To be more precise, to calculate the mapper of a metric space \(X\), we need the following ingredients:

  • a function \(f: X \to \mathbb{R}\) that measures something interesting in \(X\), as, for example, the excentricity, the first coordinate of PCA, and so on;
  • a covering \(C\) of the image \(f(X) \subset \mathbb{R}\);
  • a method \(l\) to cluster each \(f^{-1}(c)\) for \(c \in C\).

When all of this is chosen, we have a covering of \(X\) by clustering each pre-image of the elements of \(C\), that is:

\[ V = \{ l(p); \; p = f^{-1}(c) \; \text{for} \; c \in C\} \]

We then calculate the 1-dimensional nerve of \(V\): we define the set of edges \(E \subset V \times V\) by

\[ (v_1, v_2) \in E \leftrightarrow v_1 \cap v_2 \neq \emptyset \]

In words, we have an edge between \(v_1\) and \(v_2\) if there is some point in both \(v_1\) and \(v_2\) at the same time.

Less theory, more Julia!

Let’s import some packages:

using TDAmapper;
import GeometricDatasets as gd;

and define \(X\) as a torus with the usual Euclidean distance

X = gd.torus(2000)
3×2000 Matrix{Float64}:
  2.18226    3.54087   -0.879014   …   1.97537    0.852017  -2.4232
  2.84043    0.221704   3.90208       -1.62571   -3.88278    0.85393
 -0.813234  -0.836608  -0.0164606     -0.897172  -0.221497   0.902476

Important: when using TDAmapper, your point cloud must be in column-major order. That is: each point of \(X\) must be a column of X, not a row (as is usual with dataframes).

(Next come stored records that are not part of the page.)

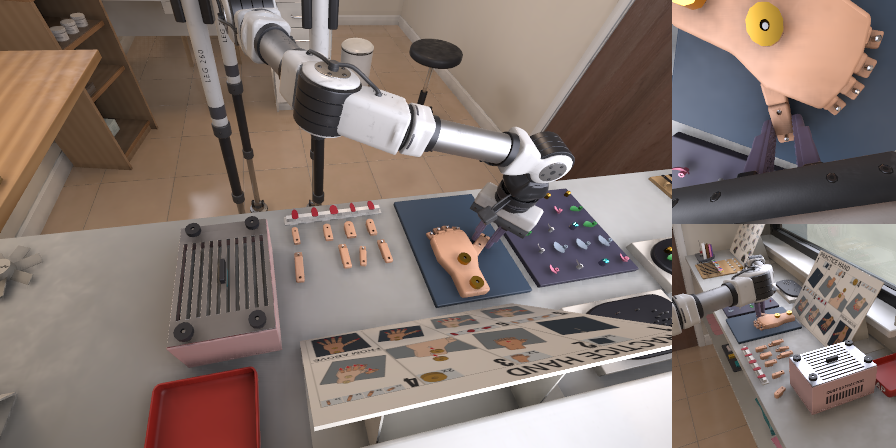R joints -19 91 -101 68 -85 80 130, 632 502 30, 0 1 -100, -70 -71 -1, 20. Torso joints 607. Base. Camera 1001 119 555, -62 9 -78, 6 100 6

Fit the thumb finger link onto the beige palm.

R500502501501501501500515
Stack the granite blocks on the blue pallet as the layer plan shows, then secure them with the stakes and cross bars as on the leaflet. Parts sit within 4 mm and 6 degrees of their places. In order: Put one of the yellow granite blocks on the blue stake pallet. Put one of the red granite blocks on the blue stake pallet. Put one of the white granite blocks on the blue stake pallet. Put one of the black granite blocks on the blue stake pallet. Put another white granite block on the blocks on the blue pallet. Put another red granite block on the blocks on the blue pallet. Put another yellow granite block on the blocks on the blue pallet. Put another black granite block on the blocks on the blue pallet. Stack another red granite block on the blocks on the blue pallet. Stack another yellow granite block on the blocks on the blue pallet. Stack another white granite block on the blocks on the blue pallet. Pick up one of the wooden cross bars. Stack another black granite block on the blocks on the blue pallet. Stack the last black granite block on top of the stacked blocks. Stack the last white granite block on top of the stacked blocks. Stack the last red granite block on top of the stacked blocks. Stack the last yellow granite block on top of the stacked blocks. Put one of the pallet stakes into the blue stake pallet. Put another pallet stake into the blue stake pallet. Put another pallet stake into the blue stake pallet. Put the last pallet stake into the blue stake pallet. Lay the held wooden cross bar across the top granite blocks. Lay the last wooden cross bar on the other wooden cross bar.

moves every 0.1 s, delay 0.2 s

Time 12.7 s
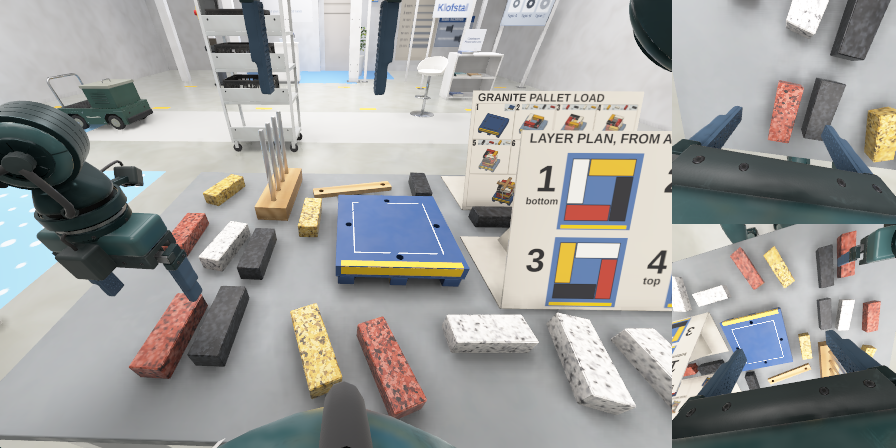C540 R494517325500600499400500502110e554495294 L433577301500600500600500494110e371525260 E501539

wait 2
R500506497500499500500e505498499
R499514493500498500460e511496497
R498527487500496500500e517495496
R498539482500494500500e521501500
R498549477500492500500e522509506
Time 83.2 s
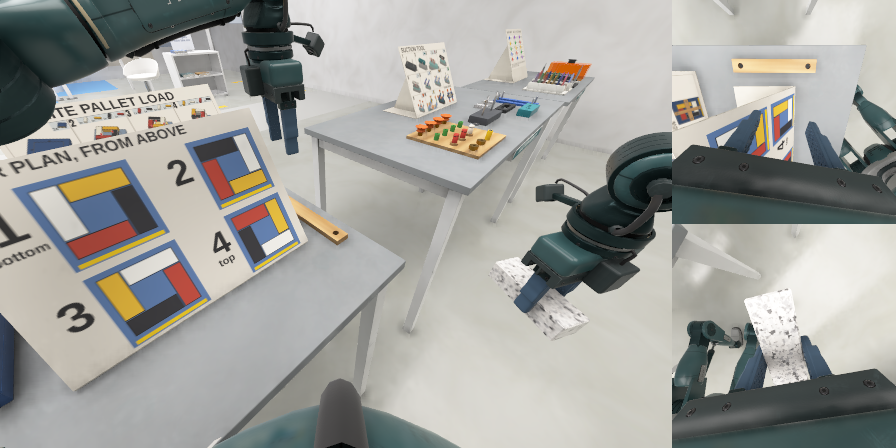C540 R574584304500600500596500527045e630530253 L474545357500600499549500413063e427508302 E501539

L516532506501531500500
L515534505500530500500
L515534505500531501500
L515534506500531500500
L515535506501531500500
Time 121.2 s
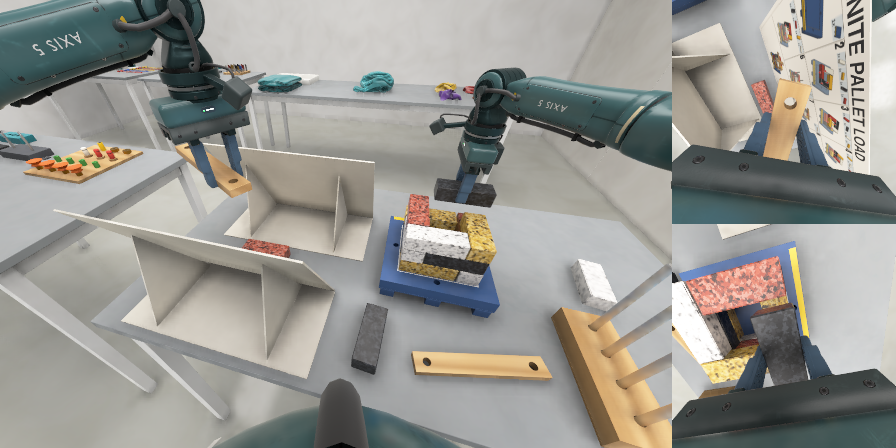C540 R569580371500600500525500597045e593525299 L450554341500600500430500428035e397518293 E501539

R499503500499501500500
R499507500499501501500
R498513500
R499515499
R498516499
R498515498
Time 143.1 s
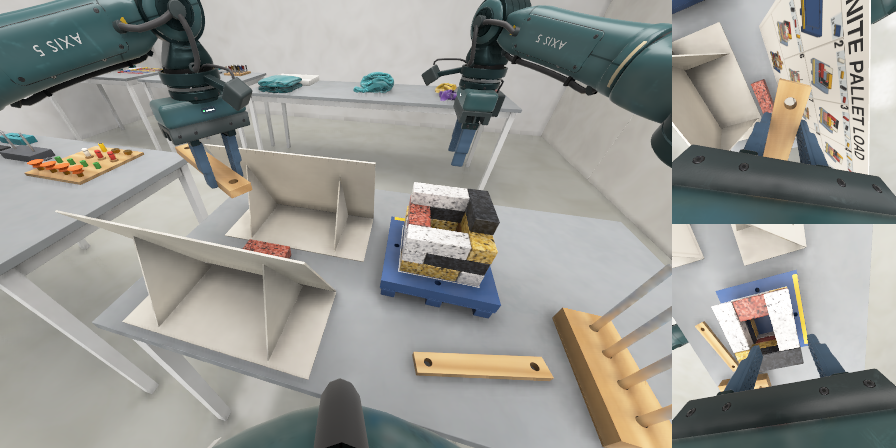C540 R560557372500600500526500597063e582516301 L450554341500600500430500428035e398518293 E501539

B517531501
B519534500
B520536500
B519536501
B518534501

This is so because Distances.jl, NearestNeighbors.jl, Clustering.jl and many other packages for calculations with metric spaces use the column-major order for performance reasons.

We define the function \(f: X \to \mathbb{R}\) as the projection on the \(x\)-axis because our torus is laying down compared to the one in the Reeb graph example.

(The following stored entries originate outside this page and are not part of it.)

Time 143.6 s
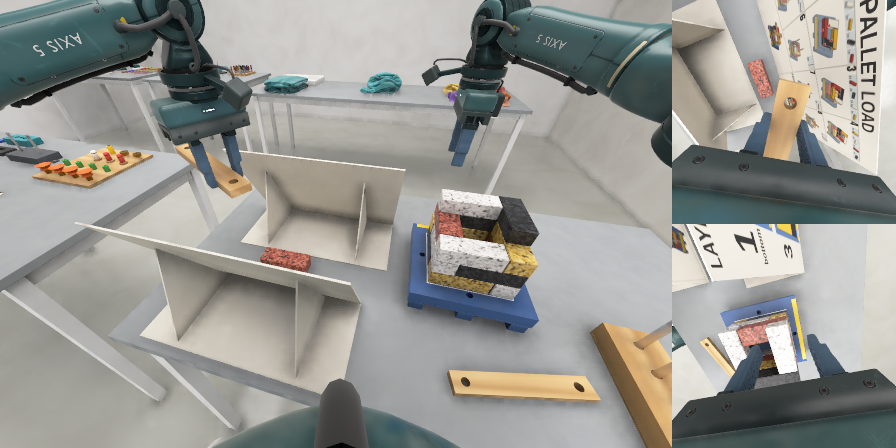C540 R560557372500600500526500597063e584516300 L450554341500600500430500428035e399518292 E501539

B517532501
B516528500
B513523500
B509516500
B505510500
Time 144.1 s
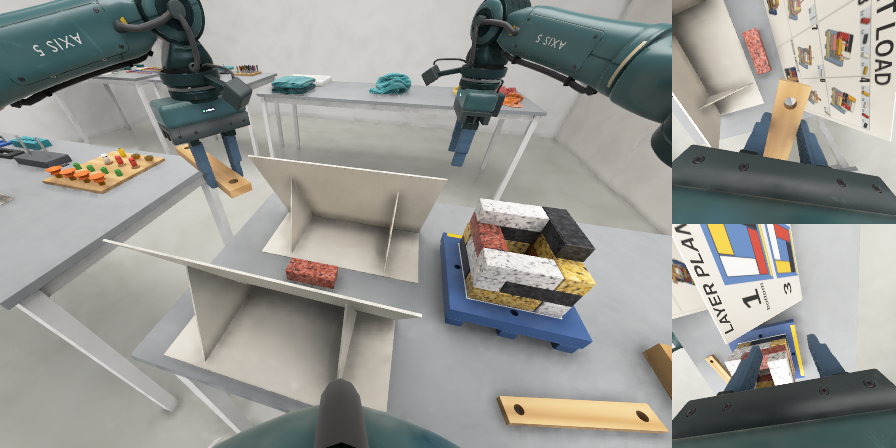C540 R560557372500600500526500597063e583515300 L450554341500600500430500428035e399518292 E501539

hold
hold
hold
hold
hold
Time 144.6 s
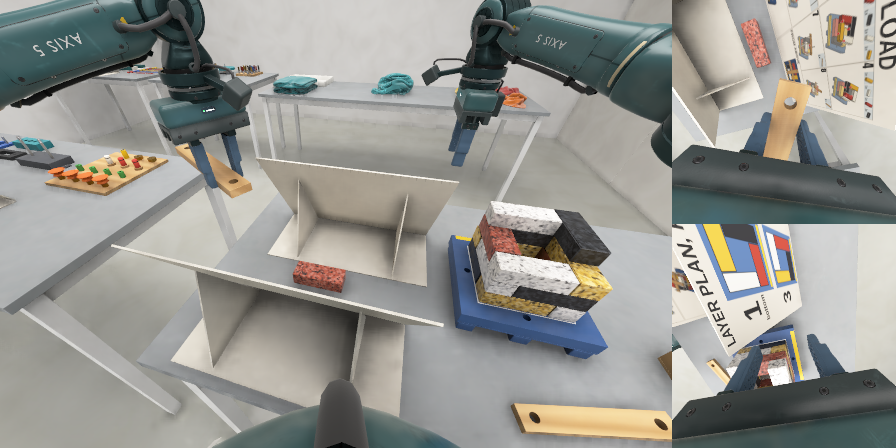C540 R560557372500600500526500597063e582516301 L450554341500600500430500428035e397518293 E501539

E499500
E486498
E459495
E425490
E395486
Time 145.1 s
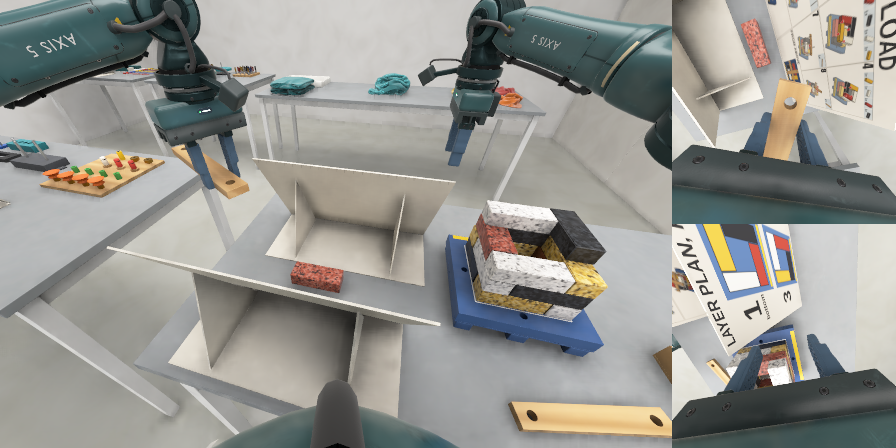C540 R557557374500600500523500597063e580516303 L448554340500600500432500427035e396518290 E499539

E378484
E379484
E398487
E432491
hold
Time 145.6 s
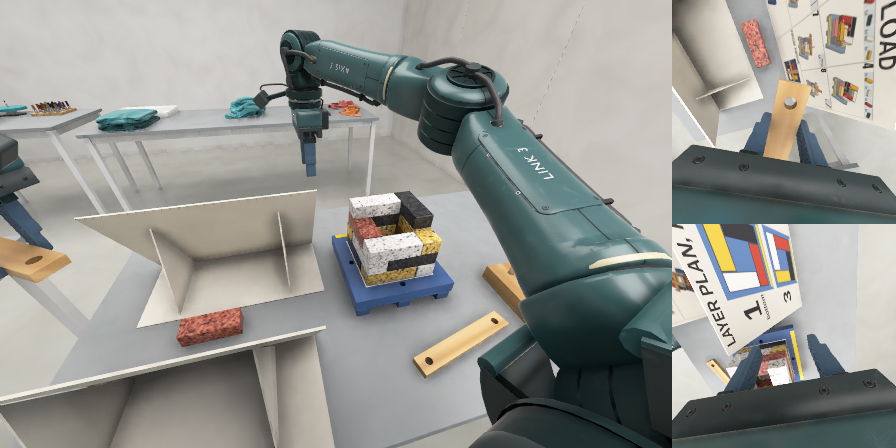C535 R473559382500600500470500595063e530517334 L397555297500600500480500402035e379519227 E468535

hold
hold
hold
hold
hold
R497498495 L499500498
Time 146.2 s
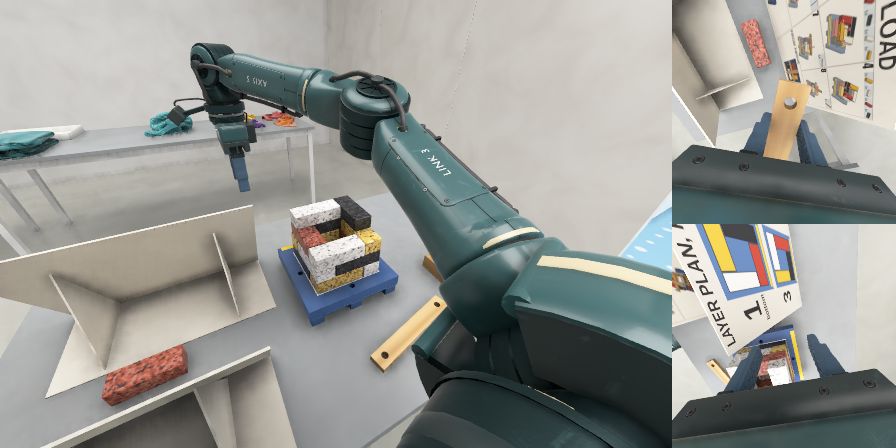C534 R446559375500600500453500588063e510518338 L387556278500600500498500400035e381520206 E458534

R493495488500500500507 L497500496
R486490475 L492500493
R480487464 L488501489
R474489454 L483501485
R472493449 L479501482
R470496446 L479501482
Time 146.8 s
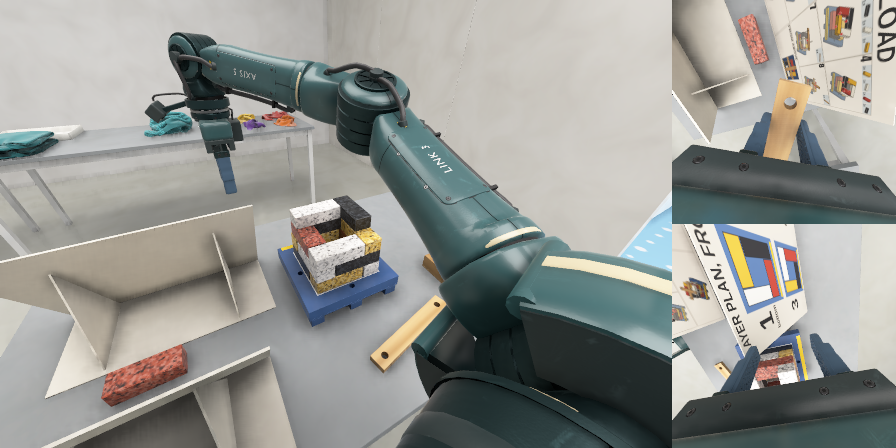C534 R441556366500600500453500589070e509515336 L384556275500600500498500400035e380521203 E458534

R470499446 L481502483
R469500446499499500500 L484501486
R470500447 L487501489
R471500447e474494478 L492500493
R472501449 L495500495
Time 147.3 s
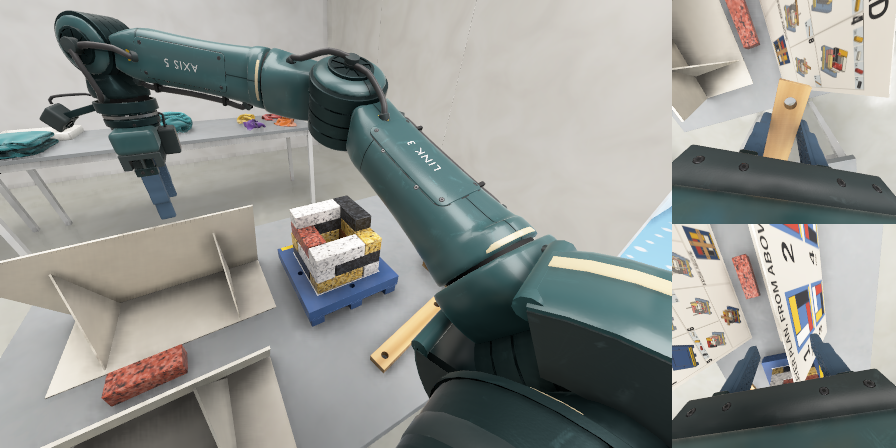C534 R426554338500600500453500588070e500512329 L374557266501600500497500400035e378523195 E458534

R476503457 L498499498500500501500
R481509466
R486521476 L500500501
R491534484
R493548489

Let fv be a vector such that fv[i] is the \(x\)-axis projection of the point \(x_i\) of \(X\):

fv = X[1, :];

You can plot \(X\) colored by \(f\) as follows:

using CairoMakie;
scatter(X[1, :], X[2, :], X[3, :], color = fv)

Important: the plots will be interactive when running in Julia if you change CairoMakie to GLMakie. Give it a try!

Define the covering intervals cv as follows:

C = uniform(fv, overlap = 150);

You can check the first five intervals of this covering:

C[1:5]
5-element Vector{Interval}:
 Interval(-4.6948256f0, -3.6977174f0)
 Interval(-4.1250496f0, -3.1279411f0)
 Interval(-3.5552733f0, -2.5581648f0)
 Interval(-2.985497f0, -1.9883885f0)
 Interval(-2.4157207f0, -1.4186124f0)

For the clustering algorithm we choose the DBSCAN with radius 1:

clustering = cluster_dbscan(radius = 1);

Then the mapper graph of \(X\) can be calculated by

# the mapper function needs:
# X
# the values of f(X)
# the covering C
# the clustering function
mp = mapper(X, fv, C; clustering = clustering)

And plotted with

# define the value of each node as the maximum of
# values of fv 
node_values = node_colors(mp, fv)

mapper_plot(mp, node_values = node_values)

Compare it with the Reeb graph from the start. If this isn’t nice, what is?